De dood als ultiem orgasme

In het voorjaar van 1996 had ik een avond bedacht op een literatuurfestival in Groningen: ‘De dark room van Damocles’. Vijf homoseksuele schrijvers lazen iets voor en tussendoor trad een groep op die iets erotisch scheen te doen, tot schrik van iedereen iets heteroseksueels. Een van de schrijvers was Willem Melchior die iets voorlas uit een nog te verschijnen boek. ‘Onliterair geouwehoer of porno,’ oordeelde een Greta Riemersma van de Volkskrant die het festival versloeg. Dat boek Kasper Valentijn is nu verschenen.
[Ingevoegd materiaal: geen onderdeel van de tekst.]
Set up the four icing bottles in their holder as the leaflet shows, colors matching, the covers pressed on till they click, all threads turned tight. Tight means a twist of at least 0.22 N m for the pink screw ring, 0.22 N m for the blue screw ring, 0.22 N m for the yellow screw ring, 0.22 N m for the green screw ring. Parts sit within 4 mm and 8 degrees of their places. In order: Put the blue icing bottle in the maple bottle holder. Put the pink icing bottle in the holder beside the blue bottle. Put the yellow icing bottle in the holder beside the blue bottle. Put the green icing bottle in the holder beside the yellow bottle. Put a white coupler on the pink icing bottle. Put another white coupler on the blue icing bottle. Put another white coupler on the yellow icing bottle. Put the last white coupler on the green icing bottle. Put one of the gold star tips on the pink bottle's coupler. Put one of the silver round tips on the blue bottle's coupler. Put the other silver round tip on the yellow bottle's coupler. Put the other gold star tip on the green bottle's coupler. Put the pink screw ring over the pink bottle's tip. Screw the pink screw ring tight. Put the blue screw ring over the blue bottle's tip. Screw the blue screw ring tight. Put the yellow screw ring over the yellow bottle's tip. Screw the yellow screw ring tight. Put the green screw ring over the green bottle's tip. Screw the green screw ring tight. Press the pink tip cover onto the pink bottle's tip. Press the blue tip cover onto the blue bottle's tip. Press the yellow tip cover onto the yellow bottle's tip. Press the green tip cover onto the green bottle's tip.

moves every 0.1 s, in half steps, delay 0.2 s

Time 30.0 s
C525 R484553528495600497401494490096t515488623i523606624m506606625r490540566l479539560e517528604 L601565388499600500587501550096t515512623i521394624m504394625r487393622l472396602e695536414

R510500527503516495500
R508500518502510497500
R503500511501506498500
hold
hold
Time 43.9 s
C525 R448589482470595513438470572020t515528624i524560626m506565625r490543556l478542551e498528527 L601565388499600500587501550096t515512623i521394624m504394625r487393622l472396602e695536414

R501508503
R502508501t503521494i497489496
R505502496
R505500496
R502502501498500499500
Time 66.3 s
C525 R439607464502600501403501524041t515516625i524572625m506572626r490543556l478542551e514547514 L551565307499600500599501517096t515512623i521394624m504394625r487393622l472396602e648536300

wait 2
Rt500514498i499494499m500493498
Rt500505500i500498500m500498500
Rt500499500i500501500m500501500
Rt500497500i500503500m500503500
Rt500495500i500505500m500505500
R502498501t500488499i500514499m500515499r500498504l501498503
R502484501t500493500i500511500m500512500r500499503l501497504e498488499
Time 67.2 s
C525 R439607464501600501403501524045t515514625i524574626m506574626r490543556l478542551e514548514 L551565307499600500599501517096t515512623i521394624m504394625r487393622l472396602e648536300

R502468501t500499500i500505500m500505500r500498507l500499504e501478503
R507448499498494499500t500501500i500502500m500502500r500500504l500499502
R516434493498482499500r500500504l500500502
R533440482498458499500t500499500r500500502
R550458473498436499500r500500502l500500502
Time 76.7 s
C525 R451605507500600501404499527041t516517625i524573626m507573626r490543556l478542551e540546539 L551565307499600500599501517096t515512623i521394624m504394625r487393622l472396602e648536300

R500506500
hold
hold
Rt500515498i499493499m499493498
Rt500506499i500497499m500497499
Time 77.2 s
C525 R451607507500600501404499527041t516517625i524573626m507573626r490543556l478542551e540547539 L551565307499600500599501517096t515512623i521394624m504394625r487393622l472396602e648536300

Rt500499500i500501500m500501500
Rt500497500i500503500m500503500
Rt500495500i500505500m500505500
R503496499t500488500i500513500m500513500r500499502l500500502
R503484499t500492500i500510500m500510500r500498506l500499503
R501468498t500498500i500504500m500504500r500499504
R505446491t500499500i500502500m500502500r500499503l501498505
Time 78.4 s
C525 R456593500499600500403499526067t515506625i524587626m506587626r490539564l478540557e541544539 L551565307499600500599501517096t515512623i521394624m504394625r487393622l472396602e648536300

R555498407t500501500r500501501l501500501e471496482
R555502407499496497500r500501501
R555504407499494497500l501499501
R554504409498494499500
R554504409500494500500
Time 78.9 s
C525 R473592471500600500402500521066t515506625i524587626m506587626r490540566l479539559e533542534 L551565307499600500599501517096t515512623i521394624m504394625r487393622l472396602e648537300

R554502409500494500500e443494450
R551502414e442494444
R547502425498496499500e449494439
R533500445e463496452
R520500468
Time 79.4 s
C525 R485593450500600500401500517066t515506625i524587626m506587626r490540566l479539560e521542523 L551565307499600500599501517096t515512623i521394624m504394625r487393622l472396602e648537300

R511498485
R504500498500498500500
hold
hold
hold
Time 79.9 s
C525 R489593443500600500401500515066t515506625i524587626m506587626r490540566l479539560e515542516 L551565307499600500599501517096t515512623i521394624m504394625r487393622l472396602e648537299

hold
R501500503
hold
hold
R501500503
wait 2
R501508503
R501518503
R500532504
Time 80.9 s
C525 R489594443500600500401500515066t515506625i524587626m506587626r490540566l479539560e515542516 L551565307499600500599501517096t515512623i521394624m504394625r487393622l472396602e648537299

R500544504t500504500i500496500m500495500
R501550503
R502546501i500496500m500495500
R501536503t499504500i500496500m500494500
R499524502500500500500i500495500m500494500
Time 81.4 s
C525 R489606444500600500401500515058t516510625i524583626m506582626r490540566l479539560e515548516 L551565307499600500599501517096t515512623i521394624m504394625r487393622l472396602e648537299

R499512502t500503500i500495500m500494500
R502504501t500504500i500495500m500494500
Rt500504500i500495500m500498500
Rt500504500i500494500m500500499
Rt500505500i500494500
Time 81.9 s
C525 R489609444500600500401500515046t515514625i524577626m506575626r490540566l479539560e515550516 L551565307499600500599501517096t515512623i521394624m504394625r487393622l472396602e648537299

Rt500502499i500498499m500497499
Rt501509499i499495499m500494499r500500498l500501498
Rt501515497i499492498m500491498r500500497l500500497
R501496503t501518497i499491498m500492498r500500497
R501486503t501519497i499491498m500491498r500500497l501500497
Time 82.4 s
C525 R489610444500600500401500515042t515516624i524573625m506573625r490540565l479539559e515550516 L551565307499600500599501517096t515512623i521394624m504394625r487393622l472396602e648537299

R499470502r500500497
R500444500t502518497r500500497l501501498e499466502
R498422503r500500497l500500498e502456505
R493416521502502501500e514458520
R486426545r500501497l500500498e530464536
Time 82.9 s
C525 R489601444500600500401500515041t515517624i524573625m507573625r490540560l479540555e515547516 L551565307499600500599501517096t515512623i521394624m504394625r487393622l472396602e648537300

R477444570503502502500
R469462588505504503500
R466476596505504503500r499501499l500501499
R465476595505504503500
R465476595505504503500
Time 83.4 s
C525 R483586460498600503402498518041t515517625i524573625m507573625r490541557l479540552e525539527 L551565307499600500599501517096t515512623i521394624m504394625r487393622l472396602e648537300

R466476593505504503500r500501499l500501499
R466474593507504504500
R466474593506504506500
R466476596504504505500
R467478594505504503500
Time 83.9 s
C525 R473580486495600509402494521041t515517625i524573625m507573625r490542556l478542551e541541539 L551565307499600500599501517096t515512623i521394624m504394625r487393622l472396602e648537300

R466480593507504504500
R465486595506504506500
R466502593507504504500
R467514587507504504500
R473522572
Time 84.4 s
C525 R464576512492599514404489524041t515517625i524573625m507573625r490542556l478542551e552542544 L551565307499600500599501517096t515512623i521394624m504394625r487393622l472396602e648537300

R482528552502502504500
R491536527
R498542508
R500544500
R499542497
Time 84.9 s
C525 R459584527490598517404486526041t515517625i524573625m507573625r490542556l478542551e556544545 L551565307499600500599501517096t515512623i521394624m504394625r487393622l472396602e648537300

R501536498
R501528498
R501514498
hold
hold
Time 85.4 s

In zijn debuut De roeping van het vlees beschreef Melchior al veel homo-erotische verhalen. Het einde van die verhalen was altijd identiek; de hoofdpersoon ging dood en genoot daarvan. Na een aantal verhalen kende je het procedé wel. In Kasper Valentijn komt hetzelfde verlangen naar de dood beter tot zijn recht. Melchior heeft de ruimte om zijn hoofdpersoon psychologisch uit te diepen. De voorzichtige aftastende eerste stappen in de homoliefde zijn prachtig beschreven. De coming out-scène is van een onthutsende eenvoud. Als Kasper ‘het’ tegen zijn ouders vertelt, zegt zijn vader: ‘Moet je me daarvoor wakker maken?’ Maar naast de ontdekking van zijn homoseksualiteit, ontdekt Kasper ook dat hij opgewonden wordt als hij naar zijn eigen lichaam kijkt en het pijnigt.

Als volwassen jongen gaat Kasper met een vriend op de bonnefooi naar New York om daar aan de slag te komen. Met allerlei onzinnige baantjes en dubieuze vriendjes lukt dat aardig. De ware aard van Kasper komt weer boven als hij samen met Mario een verlaten huis moet opknappen. In scènes waarin de spanning tergend langzaam wordt opgevoerd, treitert Kasper zijn vriend zodanig, dat deze hem wel moet straffen. Een hardhandige pas de deux met slagen van de riem en sigaretten die worden uitgedrukt op Kaspers huid.

Maar Kasper wil de ultieme dood beleven. In zijn levensonderhoud voorziet Kasper zich door als fietskoerier te werken. Met ontbloot bovenlijf, hij wil gezien worden en zichzelf zien in de etalages, crosst hij door de straten. Als hij de excentrieke galeriehouder Conti tegenkomt, ontmoet hij de man van zijn dood. Direct de eerste keer dat Kasper als fietskoerier iets moet afgeven bij de galerie, hebben de twee mannen seks. Kasper wordt ook daarna in de rol van slaaf gedwongen en kan elk moment van de dag geroepen worden opgebeld door Conti. De seks wordt steeds ruiger. Als Conti dan ook nog de uiterste grens van Kasper weet, dan ligt het einde van het boek voor de hand.

Melchior bewijst met deze roman, meer nog dan met zijn verhalenbundel, dat hij de spanning in zijn boek langdurig kan opvoeren. Ondanks datje weet wat er gaat gebeuren, blijf je toch lezen. Daarnaast is het boek van het begin tot het einde erotisch geladen. De recensent van de Volkskrant die het boek las, schreef deze keer niet over porno.

Coen Peppelenbos

Willem Melchior – Kasper Valentijn. Atlas, Amsterdam.

Deze recensie verscheen in licht veranderde vorm eerder in de NHL-krant van 2 oktober 1996.